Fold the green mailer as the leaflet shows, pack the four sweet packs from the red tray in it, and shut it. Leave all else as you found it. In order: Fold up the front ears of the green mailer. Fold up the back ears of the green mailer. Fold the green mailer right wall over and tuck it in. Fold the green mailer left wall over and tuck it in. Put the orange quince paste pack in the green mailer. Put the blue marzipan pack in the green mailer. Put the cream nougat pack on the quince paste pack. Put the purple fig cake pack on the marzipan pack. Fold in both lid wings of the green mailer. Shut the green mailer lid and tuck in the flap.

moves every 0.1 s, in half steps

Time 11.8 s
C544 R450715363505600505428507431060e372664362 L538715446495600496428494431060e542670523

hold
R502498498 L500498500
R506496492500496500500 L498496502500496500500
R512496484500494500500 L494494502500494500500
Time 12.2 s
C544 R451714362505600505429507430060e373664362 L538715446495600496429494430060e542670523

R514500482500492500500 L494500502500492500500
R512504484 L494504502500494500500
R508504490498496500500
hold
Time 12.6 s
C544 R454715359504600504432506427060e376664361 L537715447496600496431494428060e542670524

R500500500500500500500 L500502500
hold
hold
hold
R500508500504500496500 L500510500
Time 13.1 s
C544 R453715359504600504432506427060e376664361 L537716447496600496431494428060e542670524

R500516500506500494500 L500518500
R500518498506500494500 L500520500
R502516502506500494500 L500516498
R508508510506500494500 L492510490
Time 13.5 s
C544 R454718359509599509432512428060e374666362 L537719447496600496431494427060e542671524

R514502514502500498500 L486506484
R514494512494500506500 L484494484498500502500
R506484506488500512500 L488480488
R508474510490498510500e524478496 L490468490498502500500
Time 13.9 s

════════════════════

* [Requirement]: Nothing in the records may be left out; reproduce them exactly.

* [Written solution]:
Fold the green mailer as the leaflet shows, pack the four sweet packs from the red tray in it, and shut it. Leave all else as you found it. In order: Fold up the front ears of the green mailer. Fold up the back ears of the green mailer. Fold the green mailer right wall over and tuck it in. Fold the green mailer left wall over and tuck it in. Put the orange quince paste pack in the green mailer. Put the blue marzipan pack in the green mailer. Put the cream nougat pack on the quince paste pack. Put the purple fig cake pack on the marzipan pack. Fold in both lid wings of the green mailer. Shut the green mailer lid and tuck in the flap.

moves every 0.1 s, in half steps

Time 11.8 s
C544 R450715363505600505428507431060e372664362 L538715446495600496428494431060e542670523

hold
R502498498 L500498500
R506496492500496500500 L498496502500496500500
R512496484500494500500 L494494502500494500500
Time 12.2 s
C544 R451714362505600505429507430060e373664362 L538715446495600496429494430060e542670523

R514500482500492500500 L494500502500492500500
R512504484 L494504502500494500500
R508504490498496500500
hold
Time 12.6 s
C544 R454715359504600504432506427060e376664361 L537715447496600496431494428060e542670524

R500500500500500500500 L500502500
hold
hold
hold
R500508500504500496500 L500510500
Time 13.1 s
C544 R453715359504600504432506427060e376664361 L537716447496600496431494428060e542670524

R500516500506500494500 L500518500
R500518498506500494500 L500520500
R502516502506500494500 L500516498
R508508510506500494500 L492510490
Time 13.5 s
C544 R454718359509599509432512428060e374666362 L537719447496600496431494427060e542671524

R514502514502500498500 L486506484
R514494512494500506500 L484494484498500502500
R506484506488500512500 L488480488
R508474510490498510500e524478496 L490468490498502500500
Time 13.9 s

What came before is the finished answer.